%0 Journal Article %T Investigation of bias in the automated assessment of school violence. %A Kanbar LJ %A Mishra A %A Osborn A %A Cifuentes A %A Combs J %A Sorter M %A Barzman D %A Dexheimer JW %J J Biomed Inform %V 157 %N 0 %D 2024 Aug 15 %M 39153563 %F 8 %R 10.1016/j.jbi.2024.104709 %X OBJECTIVE: Natural language processing and machine learning have the potential to lead to biased predictions.
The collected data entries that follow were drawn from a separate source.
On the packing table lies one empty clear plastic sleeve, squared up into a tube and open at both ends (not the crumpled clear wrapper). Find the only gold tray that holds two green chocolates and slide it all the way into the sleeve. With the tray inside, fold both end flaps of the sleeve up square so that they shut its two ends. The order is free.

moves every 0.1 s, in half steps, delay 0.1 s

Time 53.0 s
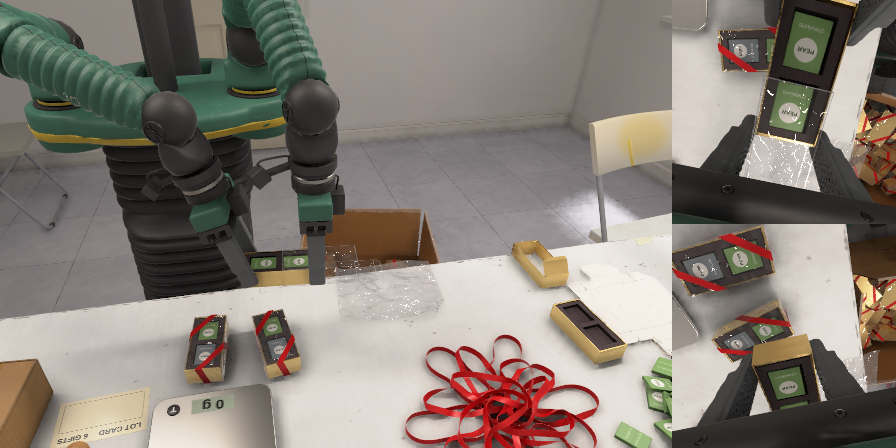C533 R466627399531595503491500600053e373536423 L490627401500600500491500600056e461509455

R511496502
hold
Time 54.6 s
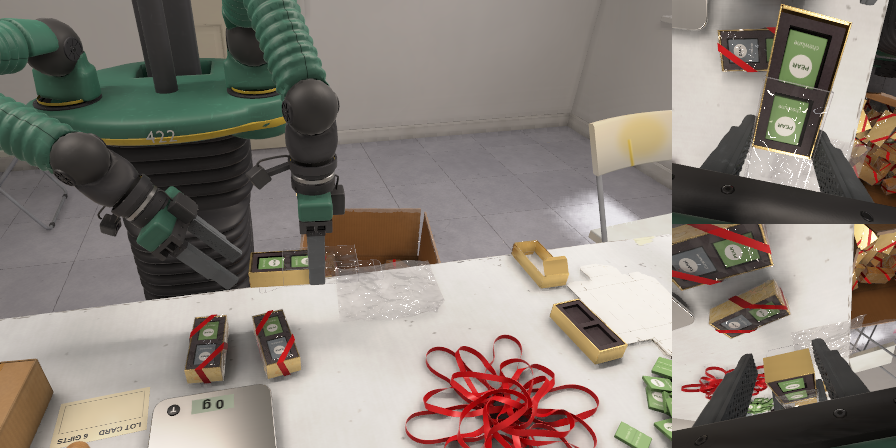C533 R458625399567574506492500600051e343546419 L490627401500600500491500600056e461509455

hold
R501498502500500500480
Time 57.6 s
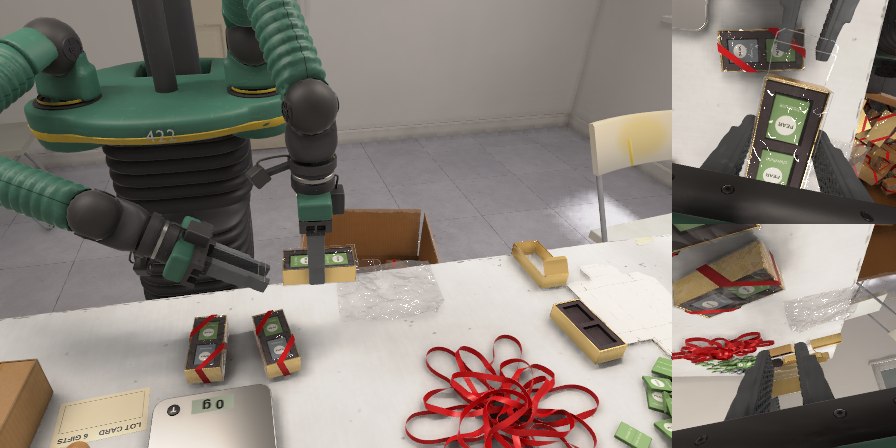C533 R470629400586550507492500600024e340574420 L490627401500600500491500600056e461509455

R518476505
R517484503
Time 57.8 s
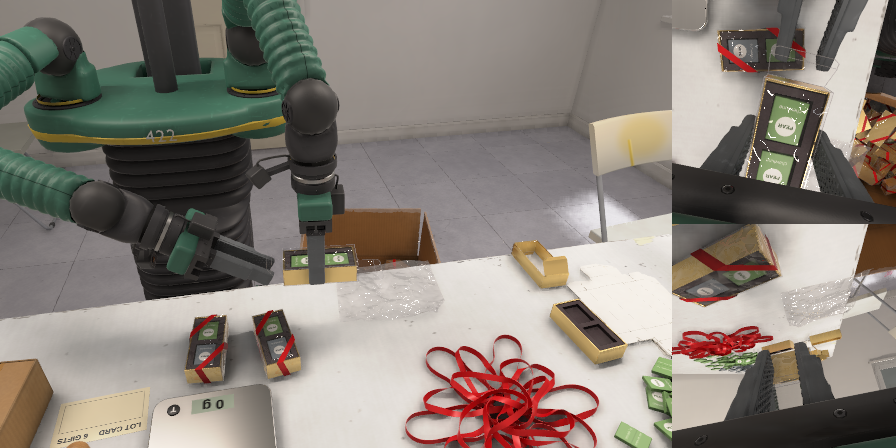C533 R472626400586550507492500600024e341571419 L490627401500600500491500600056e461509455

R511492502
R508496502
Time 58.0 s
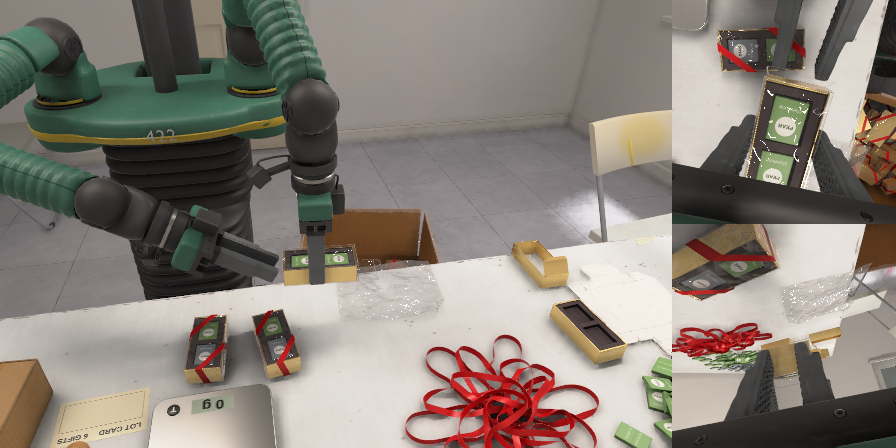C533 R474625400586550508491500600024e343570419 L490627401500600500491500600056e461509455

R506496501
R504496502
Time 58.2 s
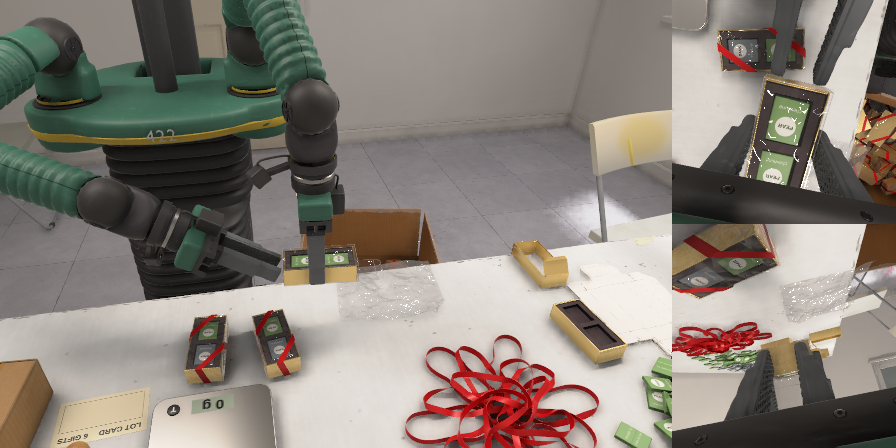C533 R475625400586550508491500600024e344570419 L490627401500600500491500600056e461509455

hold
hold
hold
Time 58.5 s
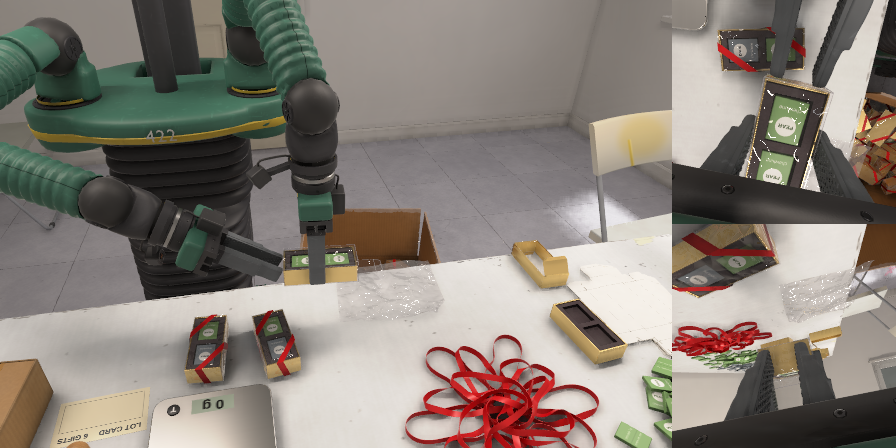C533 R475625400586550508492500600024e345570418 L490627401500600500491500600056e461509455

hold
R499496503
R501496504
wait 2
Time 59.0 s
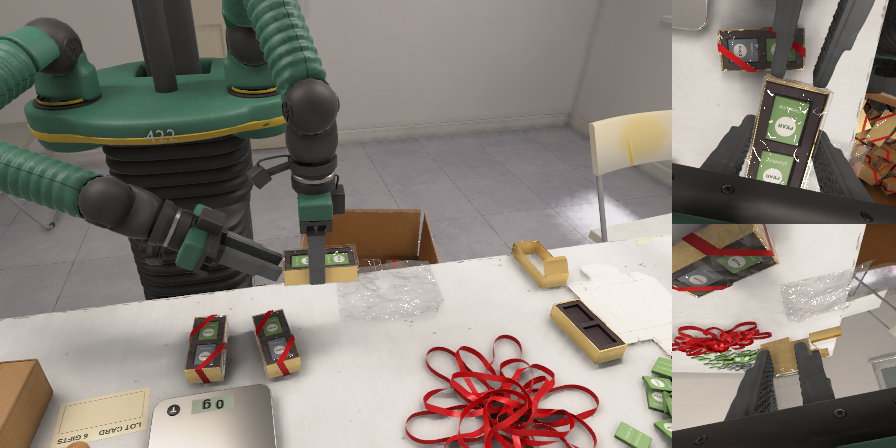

We designed a novel Automated RIsk Assessment (ARIA) machine learning algorithm that assesses risk of violence and aggression in adolescents using natural language processing of transcribed student interviews. This work evaluated the possible sources of bias in the study design and the algorithm, tested how much of a prediction was explained by demographic covariates, and investigated the misclassifications based on demographic variables.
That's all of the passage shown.